Neville Goddard on Joseph: Biblical Character as State
Who Joseph Represents
A source-grounded study of how Neville Goddard interpreted Joseph as a Biblical figure, relationship, and state of consciousness across 11 original lectures and books. The repeated source notes below are consolidated here so readers can compare Neville’s treatments without creating duplicate pages for every occurrence.
States of Consciousness
- Joseph represents a state of consciousness where divine wisdom (God) operates through man.
— A Movement Of Mind
- Joseph represents the dreaming consciousness of God within man, while Jesus Christ represents the awakened, divine identity.
— Behold The Dreamer Cometh
- Joseph represents the dreaming state, lost in the human experience, while Jesus represents the awakened, saving state of consciousness, having fulfilled the divine purpose.
— Behold The Dreamer Cometh
- God descending into the limited, physical state of man (Joseph) to experience generation.
— Follow The Pattern
- Joseph represents the earthly, limited understanding of fatherhood and creation, which is transcended when the divine Father (creative power) awakens within the individual.
— God Given Talent
- Joseph represents a state of human disappointment and betrayal, while Jesus the Christ represents divine perfection and resurrection.
— His Name
Neville’s Source-Grounded Explanations
Joseph, as a personification of God, demonstrates divine interpretation. His name change to Joshua (Jehovah is salvation) links him to the ultimate savior, Jesus, implying a continuous divine thread.
— A Movement Of Mind
Joseph, the dreamer whose dreams always came true, is a foreshadowing or analog of Jesus Christ. This means Joseph represents the divine imaginative power and true identity of every individual, who is the dreamer of their world, destined to awaken to their Christ identity.
— Behold The Dreamer Cometh
Joseph's journey, from dreamer to savior, and the change of his name to Joshua (Jesus), signifies the transformation of the dreaming consciousness (Joseph) into the awakened, saving consciousness (Jesus). This is the process of awakening from the dream of life, where the individual realizes their divine role.
— Behold The Dreamer Cometh
Joseph, the dreamer placed in a coffin, is an analog for God Himself, who descends and takes on the concrete, opaque state of humanity. The recurring pattern of being a 'son born in old age' further emphasizes this divine descent.
— Follow The Pattern
Joseph, the earthly father, disappears from the narrative when Jesus reaches the age of spiritual puberty (around 12), symbolizing that the Son has awakened to his true identity as the Father and no longer needs an earthly parent.
— God Given Talent
Joseph, sold for twenty pieces of silver (disappointed expectancy), serves as a prototype for Jesus the Christ, who was symbolically "sold" for thirty pieces of silver (divine perfection). This shows a progression from human disappointment to divine fulfillment.
— His Name
Joseph, buried in a coffin in Egypt, is the analog for human imagination, which is divine in essence but currently confined or 'buried' within the physical body and the limitations of the mortal world.
— Moses Elijah Jesus
Joseph, the dreamer who is loved by God, sold into slavery, and placed in a coffin in Egypt, is the Old Testament prototype of Christ Jesus. This foreshadows Christ's voluntary descent into humanity, taking on the form of a "slave" (human limitations), and being "buried" within the individual.
— Prophetic Sketches
What the Symbolism Establishes
- That certain biblical figures are personifications of God and that salvation is inherently divine.

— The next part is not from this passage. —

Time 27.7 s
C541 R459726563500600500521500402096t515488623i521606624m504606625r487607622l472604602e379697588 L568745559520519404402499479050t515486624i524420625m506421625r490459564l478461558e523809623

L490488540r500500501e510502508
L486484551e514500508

- It proves that the stories of the Bible are not secular history but a divine drama unfolding within each individual, revealing their true identity as Christ.
- It proves that the biblical narrative is a symbolic representation of the individual's spiritual journey from being lost in the dream to awakening as the divine savior, a continuous process of spiritual evolution.
- It proves the pattern of divine descent into human limitation as a necessary part of the spiritual journey and the ultimate identity of man with God.
- It proves the mystical truth that man (the Son) ultimately awakens to become God (the Father), taking on full creative power and independence from earthly limitations.
- Biblical narratives contain typological patterns that reveal deeper spiritual truths about the journey from human limitation to divine realization.